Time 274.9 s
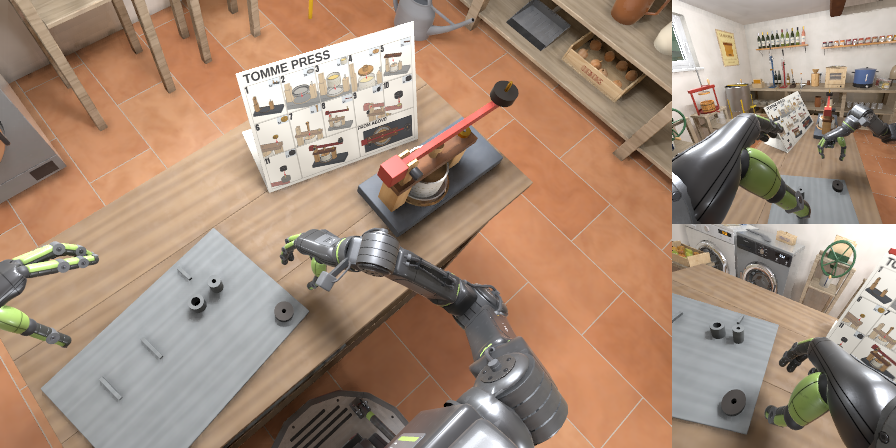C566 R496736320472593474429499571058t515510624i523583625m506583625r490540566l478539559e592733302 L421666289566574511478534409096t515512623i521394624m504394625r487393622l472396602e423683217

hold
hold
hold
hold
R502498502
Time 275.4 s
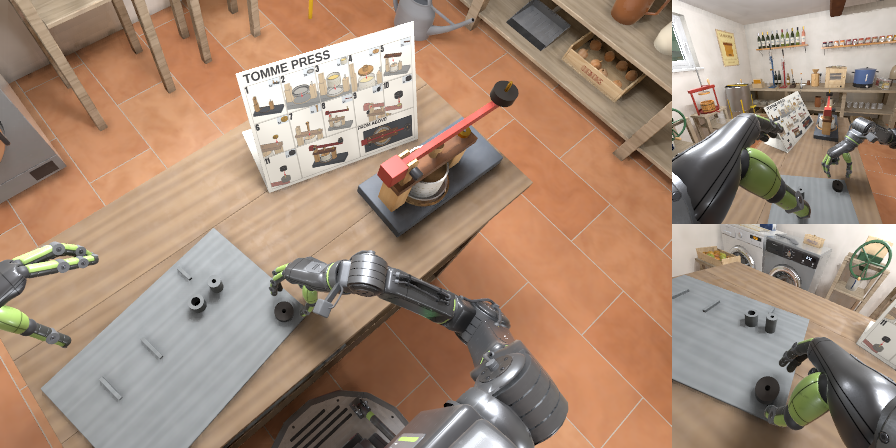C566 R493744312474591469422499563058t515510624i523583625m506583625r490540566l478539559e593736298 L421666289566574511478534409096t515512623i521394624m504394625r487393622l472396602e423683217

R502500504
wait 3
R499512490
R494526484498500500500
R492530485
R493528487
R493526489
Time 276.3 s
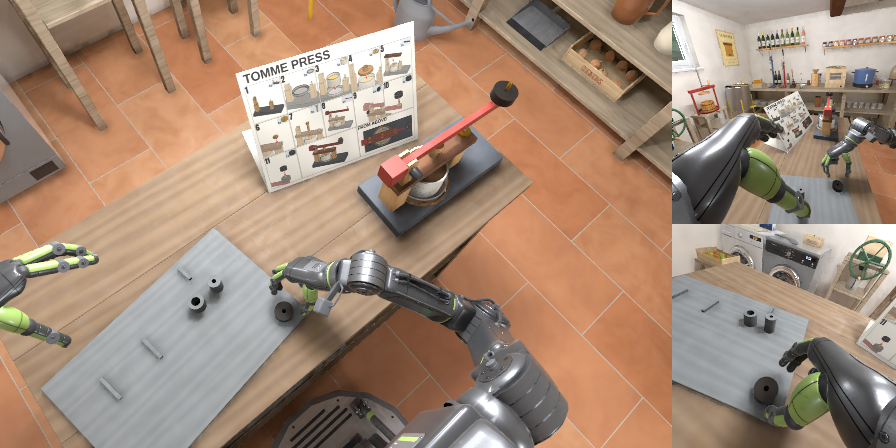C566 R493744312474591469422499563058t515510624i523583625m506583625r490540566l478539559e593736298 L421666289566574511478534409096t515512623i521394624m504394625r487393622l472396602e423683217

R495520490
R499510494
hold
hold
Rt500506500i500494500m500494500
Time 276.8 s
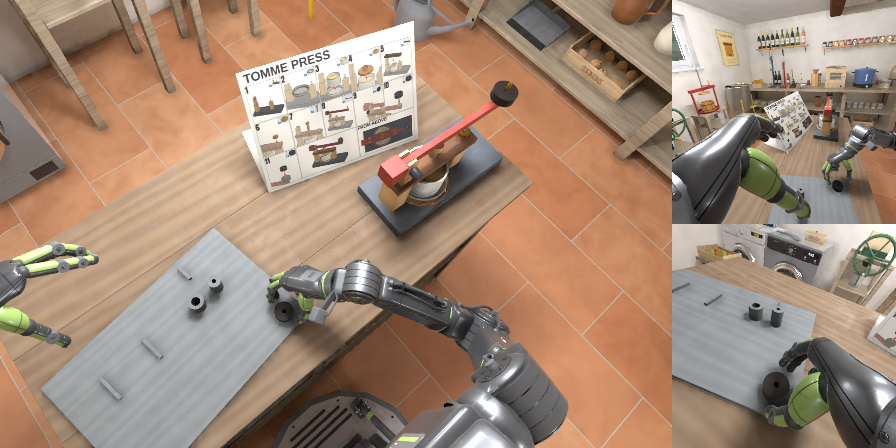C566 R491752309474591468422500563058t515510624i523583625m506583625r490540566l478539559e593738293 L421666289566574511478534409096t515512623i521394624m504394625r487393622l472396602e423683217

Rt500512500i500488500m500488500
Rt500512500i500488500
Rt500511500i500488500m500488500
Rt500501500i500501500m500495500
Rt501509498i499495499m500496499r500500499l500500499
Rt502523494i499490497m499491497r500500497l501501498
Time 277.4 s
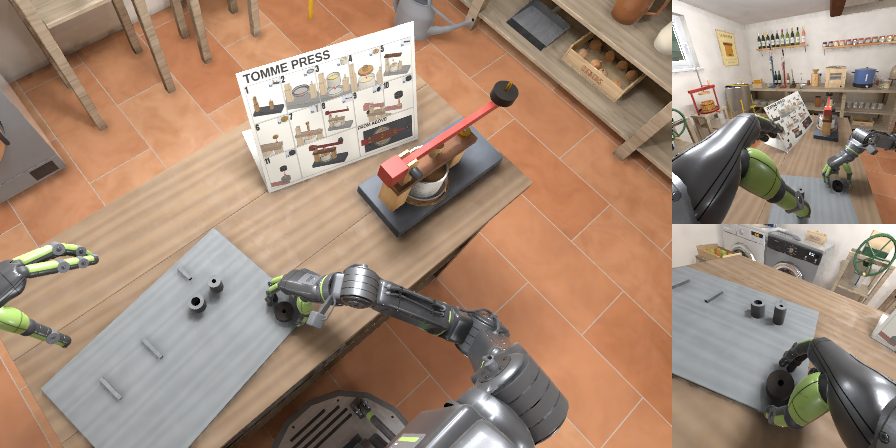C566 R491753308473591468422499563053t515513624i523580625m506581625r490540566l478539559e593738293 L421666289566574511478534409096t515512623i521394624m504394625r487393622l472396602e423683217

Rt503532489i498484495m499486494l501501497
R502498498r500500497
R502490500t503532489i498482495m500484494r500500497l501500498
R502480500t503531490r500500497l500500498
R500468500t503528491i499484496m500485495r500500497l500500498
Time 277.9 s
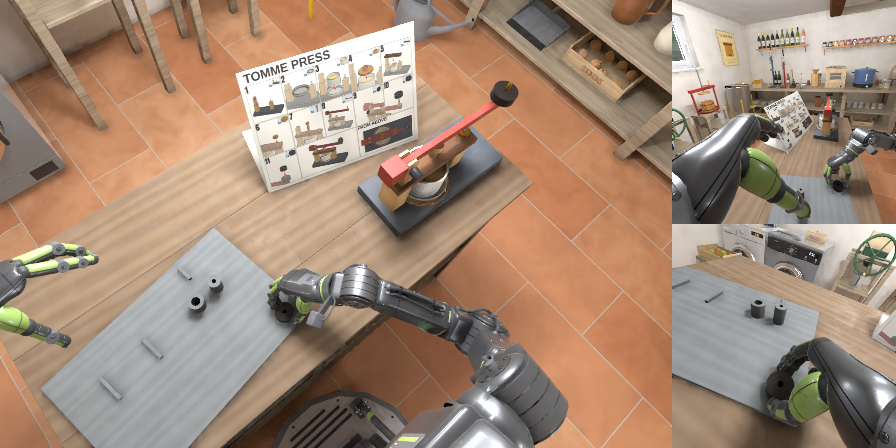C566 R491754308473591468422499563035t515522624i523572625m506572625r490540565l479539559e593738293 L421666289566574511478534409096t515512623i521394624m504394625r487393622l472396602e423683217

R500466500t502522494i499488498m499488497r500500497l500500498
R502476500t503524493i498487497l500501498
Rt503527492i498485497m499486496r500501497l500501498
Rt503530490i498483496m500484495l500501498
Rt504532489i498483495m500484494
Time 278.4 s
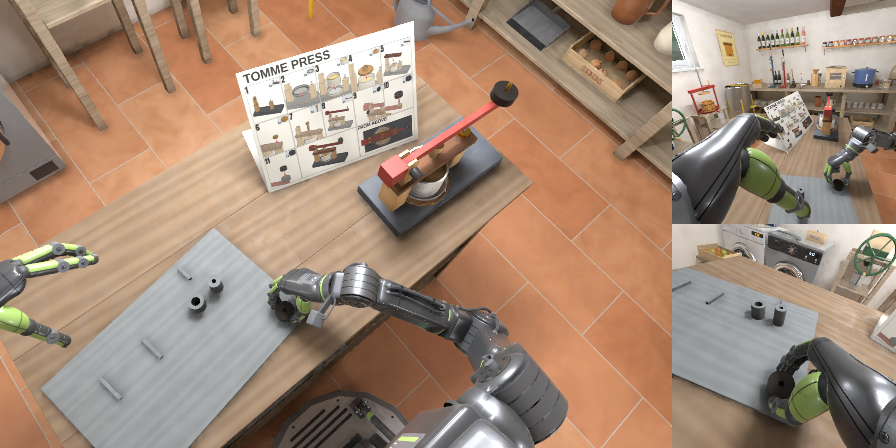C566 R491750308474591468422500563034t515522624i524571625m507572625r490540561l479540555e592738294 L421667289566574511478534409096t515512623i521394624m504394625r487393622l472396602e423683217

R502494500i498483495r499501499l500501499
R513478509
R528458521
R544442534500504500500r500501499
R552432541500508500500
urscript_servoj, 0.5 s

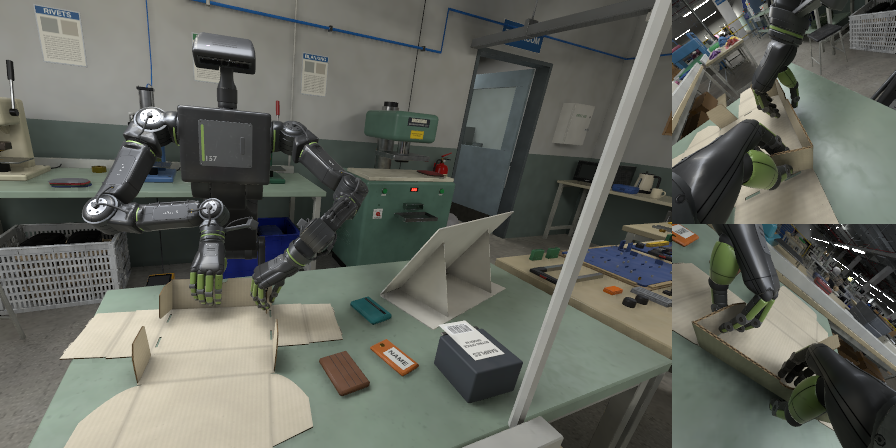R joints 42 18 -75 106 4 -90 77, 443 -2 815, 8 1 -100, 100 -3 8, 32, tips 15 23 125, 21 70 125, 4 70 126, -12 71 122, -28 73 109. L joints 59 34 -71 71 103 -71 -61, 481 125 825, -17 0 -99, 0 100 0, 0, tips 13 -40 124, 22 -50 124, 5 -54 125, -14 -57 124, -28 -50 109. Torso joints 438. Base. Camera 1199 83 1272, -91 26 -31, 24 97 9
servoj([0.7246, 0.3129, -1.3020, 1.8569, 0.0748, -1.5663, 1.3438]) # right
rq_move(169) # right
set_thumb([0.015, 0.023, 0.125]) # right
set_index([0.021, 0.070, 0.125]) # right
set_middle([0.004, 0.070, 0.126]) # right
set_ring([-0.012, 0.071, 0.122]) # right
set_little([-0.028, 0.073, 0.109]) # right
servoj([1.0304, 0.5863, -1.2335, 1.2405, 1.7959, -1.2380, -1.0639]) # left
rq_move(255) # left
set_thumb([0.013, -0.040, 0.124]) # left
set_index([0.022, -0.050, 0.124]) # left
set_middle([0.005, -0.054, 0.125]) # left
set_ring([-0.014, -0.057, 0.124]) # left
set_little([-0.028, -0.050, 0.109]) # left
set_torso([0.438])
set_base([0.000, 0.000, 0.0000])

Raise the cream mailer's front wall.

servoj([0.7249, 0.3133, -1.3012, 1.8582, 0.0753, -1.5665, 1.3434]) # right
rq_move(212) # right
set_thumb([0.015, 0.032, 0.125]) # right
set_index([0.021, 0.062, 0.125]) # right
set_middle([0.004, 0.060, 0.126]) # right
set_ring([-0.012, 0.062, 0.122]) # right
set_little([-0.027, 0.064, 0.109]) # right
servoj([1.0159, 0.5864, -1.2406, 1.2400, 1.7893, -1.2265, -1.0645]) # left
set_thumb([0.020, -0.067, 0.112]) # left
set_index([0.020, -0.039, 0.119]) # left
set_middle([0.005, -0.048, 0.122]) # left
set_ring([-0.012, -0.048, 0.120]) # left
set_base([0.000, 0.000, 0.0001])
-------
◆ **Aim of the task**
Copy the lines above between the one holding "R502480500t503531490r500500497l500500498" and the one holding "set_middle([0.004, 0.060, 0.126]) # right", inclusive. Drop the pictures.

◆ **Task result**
R502480500t503531490r500500497l500500498
R500468500t503528491i499484496m500485495r500500497l500500498
Time 277.9 s
C566 R491754308473591468422499563035t515522624i523572625m506572625r490540565l479539559e593738293 L421666289566574511478534409096t515512623i521394624m504394625r487393622l472396602e423683217

R500466500t502522494i499488498m499488497r500500497l500500498
R502476500t503524493i498487497l500501498
Rt503527492i498485497m499486496r500501497l500501498
Rt503530490i498483496m500484495l500501498
Rt504532489i498483495m500484494
Time 278.4 s
C566 R491750308474591468422500563034t515522624i524571625m507572625r490540561l479540555e592738294 L421667289566574511478534409096t515512623i521394624m504394625r487393622l472396602e423683217

R502494500i498483495r499501499l500501499
R513478509
R528458521
R544442534500504500500r500501499
R552432541500508500500
urscript_servoj, 0.5 s

R joints 42 18 -75 106 4 -90 77, 443 -2 815, 8 1 -100, 100 -3 8, 32, tips 15 23 125, 21 70 125, 4 70 126, -12 71 122, -28 73 109. L joints 59 34 -71 71 103 -71 -61, 481 125 825, -17 0 -99, 0 100 0, 0, tips 13 -40 124, 22 -50 124, 5 -54 125, -14 -57 124, -28 -50 109. Torso joints 438. Base. Camera 1199 83 1272, -91 26 -31, 24 97 9
servoj([0.7246, 0.3129, -1.3020, 1.8569, 0.0748, -1.5663, 1.3438]) # right
rq_move(169) # right
set_thumb([0.015, 0.023, 0.125]) # right
set_index([0.021, 0.070, 0.125]) # right
set_middle([0.004, 0.070, 0.126]) # right
set_ring([-0.012, 0.071, 0.122]) # right
set_little([-0.028, 0.073, 0.109]) # right
servoj([1.0304, 0.5863, -1.2335, 1.2405, 1.7959, -1.2380, -1.0639]) # left
rq_move(255) # left
set_thumb([0.013, -0.040, 0.124]) # left
set_index([0.022, -0.050, 0.124]) # left
set_middle([0.005, -0.054, 0.125]) # left
set_ring([-0.014, -0.057, 0.124]) # left
set_little([-0.028, -0.050, 0.109]) # left
set_torso([0.438])
set_base([0.000, 0.000, 0.0000])

Raise the cream mailer's front wall.

servoj([0.7249, 0.3133, -1.3012, 1.8582, 0.0753, -1.5665, 1.3434]) # right
rq_move(212) # right
set_thumb([0.015, 0.032, 0.125]) # right
set_index([0.021, 0.062, 0.125]) # right
set_middle([0.004, 0.060, 0.126]) # right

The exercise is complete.